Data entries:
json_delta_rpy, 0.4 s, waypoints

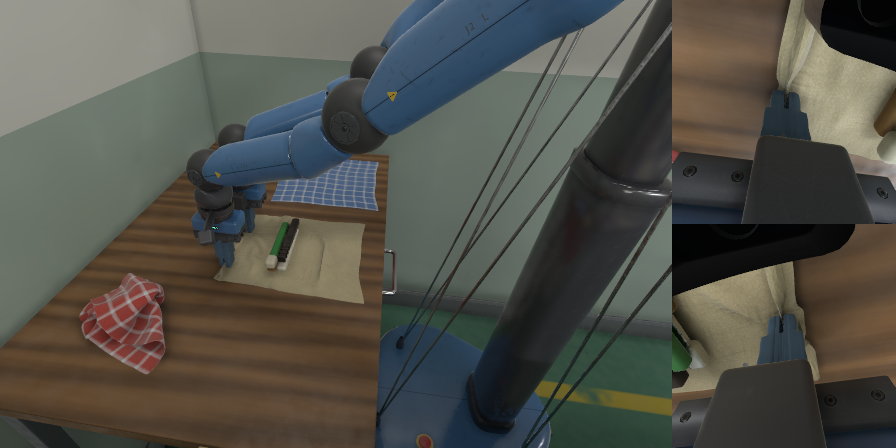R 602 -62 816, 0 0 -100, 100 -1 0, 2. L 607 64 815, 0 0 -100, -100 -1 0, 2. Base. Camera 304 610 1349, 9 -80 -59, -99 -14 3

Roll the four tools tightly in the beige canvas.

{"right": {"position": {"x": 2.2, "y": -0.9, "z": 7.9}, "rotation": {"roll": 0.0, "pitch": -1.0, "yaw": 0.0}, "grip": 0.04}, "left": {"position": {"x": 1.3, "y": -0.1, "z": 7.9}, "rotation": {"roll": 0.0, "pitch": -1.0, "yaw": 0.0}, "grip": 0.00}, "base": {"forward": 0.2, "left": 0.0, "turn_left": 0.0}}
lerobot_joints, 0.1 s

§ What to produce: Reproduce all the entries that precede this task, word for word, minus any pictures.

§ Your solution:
json_delta_rpy, 0.4 s, waypoints

R 602 -62 816, 0 0 -100, 100 -1 0, 2. L 607 64 815, 0 0 -100, -100 -1 0, 2. Base. Camera 304 610 1349, 9 -80 -59, -99 -14 3

Roll the four tools tightly in the beige canvas.

{"right": {"position": {"x": 2.2, "y": -0.9, "z": 7.9}, "rotation": {"roll": 0.0, "pitch": -1.0, "yaw": 0.0}, "grip": 0.04}, "left": {"position": {"x": 1.3, "y": -0.1, "z": 7.9}, "rotation": {"roll": 0.0, "pitch": -1.0, "yaw": 0.0}, "grip": 0.00}, "base": {"forward": 0.2, "left": 0.0, "turn_left": 0.0}}
lerobot_joints, 0.1 s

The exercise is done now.